In this paper, we report a novel approach combining the advantage of enzyme reactivation and signal enhancement of the nanomaterials for fast, inexpensive, non-invasive, baseline-free, and field-deployable biomonitoring of OPs using saliva samples. Rat saliva was utilized as an initial biological matrix for evaluation, since our research group has previously characterized rat saliva ChE activity, it is readily obtainable (i.e. non-invasive) and under well controlled experimental conditions appears to parallel the response of plasma ChE.35, 36
Different from available optical method, this approach is based on a flow-injection amperometric sensor, of which the carbon nanotube-screen printed electrode is integrated in the flow cell. In this approach a double-test mode detects the variation of enzyme activity before and after reactivation.

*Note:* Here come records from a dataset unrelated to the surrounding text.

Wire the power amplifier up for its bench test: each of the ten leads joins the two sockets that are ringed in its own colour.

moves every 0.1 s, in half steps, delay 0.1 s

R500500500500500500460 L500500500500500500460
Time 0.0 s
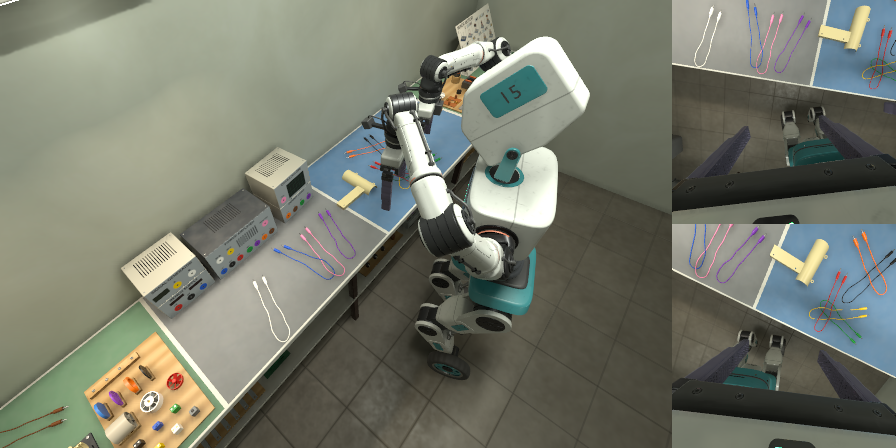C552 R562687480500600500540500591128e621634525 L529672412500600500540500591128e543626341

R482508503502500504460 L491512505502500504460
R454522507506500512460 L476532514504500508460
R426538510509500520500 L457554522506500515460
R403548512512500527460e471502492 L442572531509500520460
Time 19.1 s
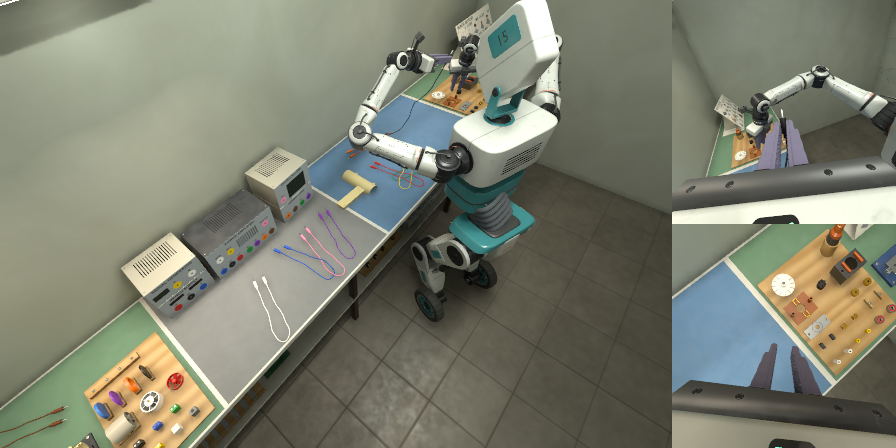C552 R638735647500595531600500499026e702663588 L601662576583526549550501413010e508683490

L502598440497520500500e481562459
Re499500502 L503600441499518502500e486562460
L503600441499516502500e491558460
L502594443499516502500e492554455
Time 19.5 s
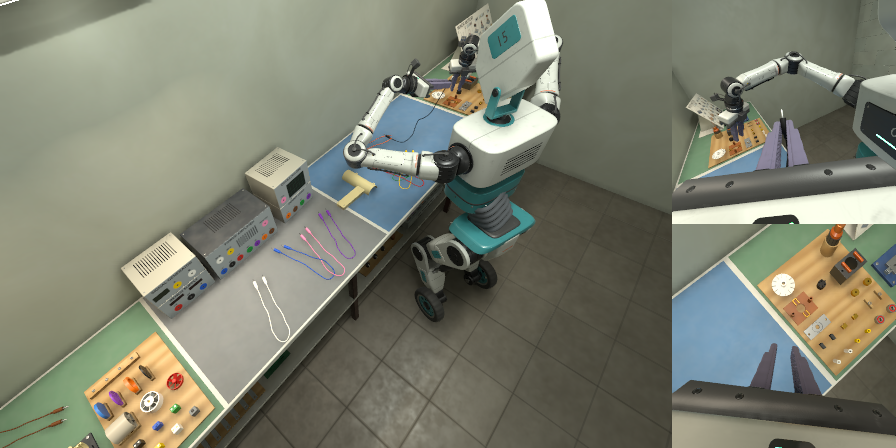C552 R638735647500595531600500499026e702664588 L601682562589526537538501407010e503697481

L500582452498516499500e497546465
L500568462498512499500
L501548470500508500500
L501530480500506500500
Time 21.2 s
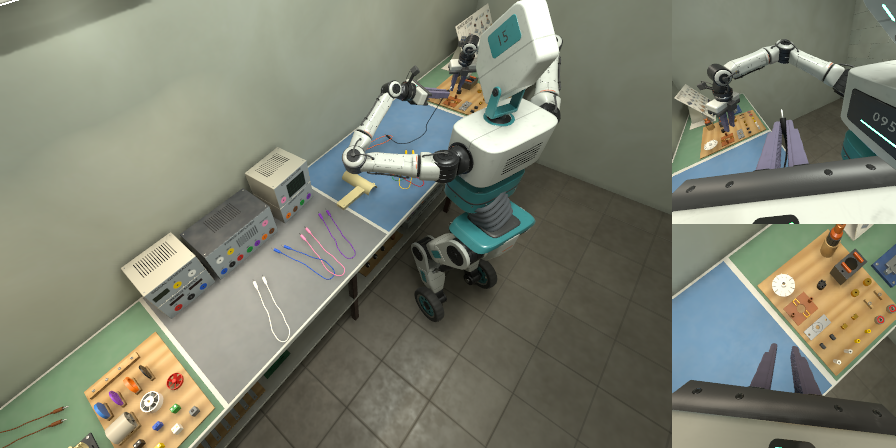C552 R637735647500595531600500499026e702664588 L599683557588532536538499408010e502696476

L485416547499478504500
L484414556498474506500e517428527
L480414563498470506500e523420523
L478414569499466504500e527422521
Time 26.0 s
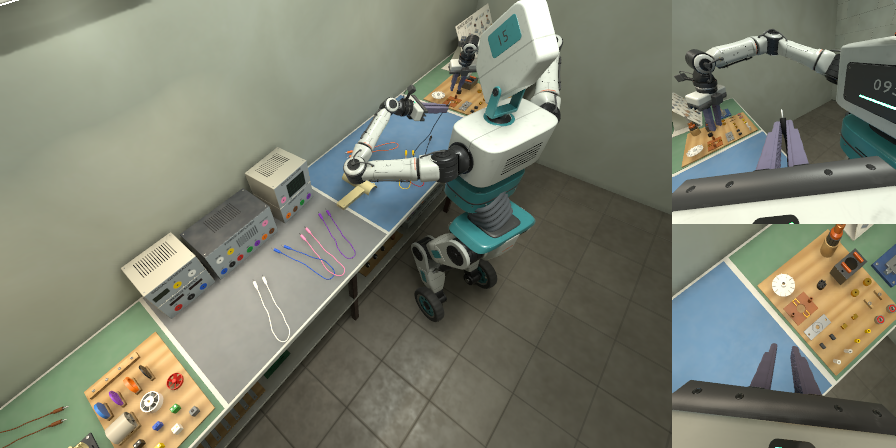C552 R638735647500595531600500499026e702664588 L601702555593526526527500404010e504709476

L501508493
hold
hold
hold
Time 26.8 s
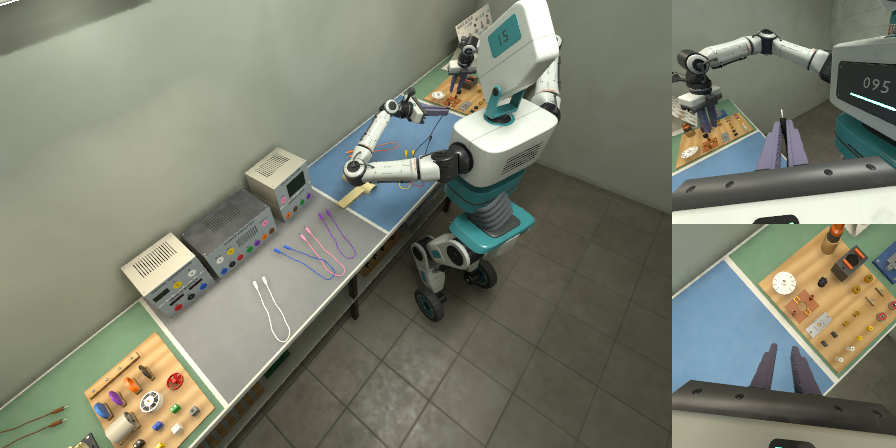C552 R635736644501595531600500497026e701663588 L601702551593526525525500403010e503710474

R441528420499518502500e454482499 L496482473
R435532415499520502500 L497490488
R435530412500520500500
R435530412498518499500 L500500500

This method provides advantages since a control sample is not needed and it excludes inter- or intra-individual variation in the normal levels of ChE. Therefore, this measurement is accurate and reliable. Furthermore, this assay is highly sensitive and selective because the use of carbon nanotubes makes the electrochemical detection of the products from enzymatic reactions more feasible at low potentials. In general, this method is inexpensive, sensitive, portable, non-invasive, and provides real-time results. It is anticipated that this novel sensor method will open up a new avenue for rapid point-of-care (POC) screening and early assessment of OP exposures providing for early clinical intervention in the case of severe exposures and rapid identification of victims in a terrorist attack.